Climate Activists Applaud Assembly Support for 100% Clean Energy by 2030
March 18, 2016
Climate change advocates are applauding the NYS Assembly’s support for 100% clean energy by 2030 in their recent budget resolution.
Groups are pushing for inclusion of funding in the state budget for a three year study by professors at Cornell University on the specific steps, timelines and benchmarks needed to have the state achieve 100% renewable energy.

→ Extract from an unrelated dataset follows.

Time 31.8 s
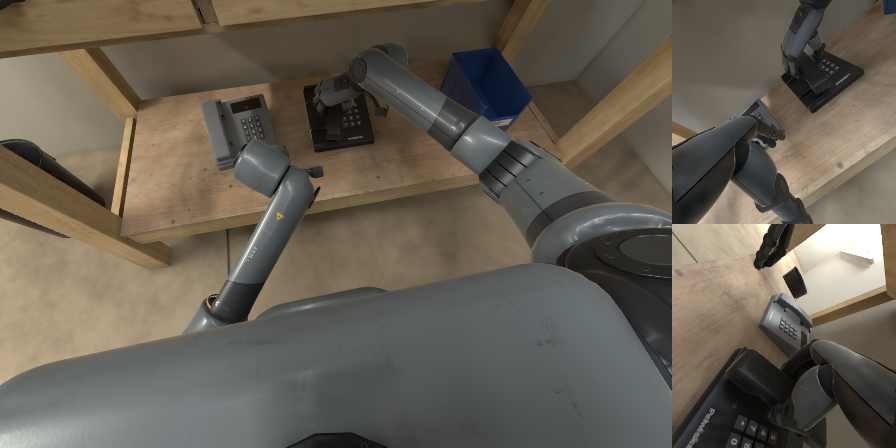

The Assembly budget “reprograms the Executive proposal for a new climate change category by providing $25.5 million for a Climate Change Action Plan that would include funding for:
– Land acquisition and wetland protections as part of a flood mitigation and coastal resiliency program;
– Renewable energy;
– A zero emission vehicles incentive program; and
– Compliance with the goal of 100 percent renewable energy use by 2030.”
The 100% Renewables Now campaign has been told that after the Assembly Climate Change Task Force held a series of roundtables this summer and fall, its members decided to go further on climate than the Governor propose.
Nearly 20 state legislators are co-sponsoring a bill (A7497 / S5527) to amend the state energy plan to adopt the goal of going to 100% clean energy for all uses by 2030, including halting investments in fossil fuel infrastructure, including natural gas.
In thanking Assembly Speaker Carl Heastie for the climate action proposals in the budget resolution, Assemblymember William Colton, the lead sponsor of the 100% clean energy bill, wrote that “many of these components came out of the work of Environmental Conservation Committee Chair Steve Engelbright and from recommendations of the Assembly Climate Change Work Group. These monies, if accepted into the final budget, will greatly advance the critical goal of reaching 100% clean energy by 2030.”
Senator Brad Hoylman said: “As the Ranking Member of the Senate Environmental Conservation Committee and the Senate sponsor of the 100% Clean Energy by 2030 bill, I applaud the Assembly for putting forth a budget proposal that reflects the critical need to combat global climate change. I urge my colleagues in the Senate Majority to adopt the Assembly’s recommendations in the final enacted budget, and to finally recognize the consensus of the global and scientific communities that human-induced climate change is the largest existential threat of our lifetime.”
The recent COP 21 agreement in Paris agreed to lower the goal for capping global warming from 2 degrees centigrade to 1.5 degrees. The state’s existing goals of reducing carbon emissions by 80% by 2050 (compared to 1990 levels) or 40% by 2030 are based on the 2 degree goal. To achieve 1.5 degrees, the rate of carbon reductions would need to twice as fast as the prior goal, or about a 7 to 9% annual reduction. Unfortunately, NASA just released the “shocking” news that the average global temperature rise in February 2016 reached 1.5 degrees Celsius for the first time.
While prior studies such as one done in NYS several years ago by Stanford and Cornell Professors have shown that the goal of 100% clean energy by 2030 is technologically possible, others have added 20 years to the timeline to account for political and economic obstacles. Since Paris however, more scientists have pushed backed towards the 2030 goal saying that it is both technologically possible but more importantly, scientifically essential, to avoid catastrophic climate change. Even a federal agency (NOAA) released a report in January 2016 saying it was possible to reduce greenhouse gas emissions from power plants by 78% by 2030, at costs similar to today.
“We urge the Senate and the Governor to work with the Assembly to accelerate the transition to 100% clean renewable energy. It will create jobs, eliminate negative health impacts from air pollution, and reduce energy costs moving forward. The debate is not whether we can or should do such a transition, but how fast is possible. That is why we support Cornell doing a study to help answer that question,” said Mark Dunlea, coordinator of the 100% Renewables Now NY campaign. More than 85 community, faith, and labor groups have endorsed the campaign.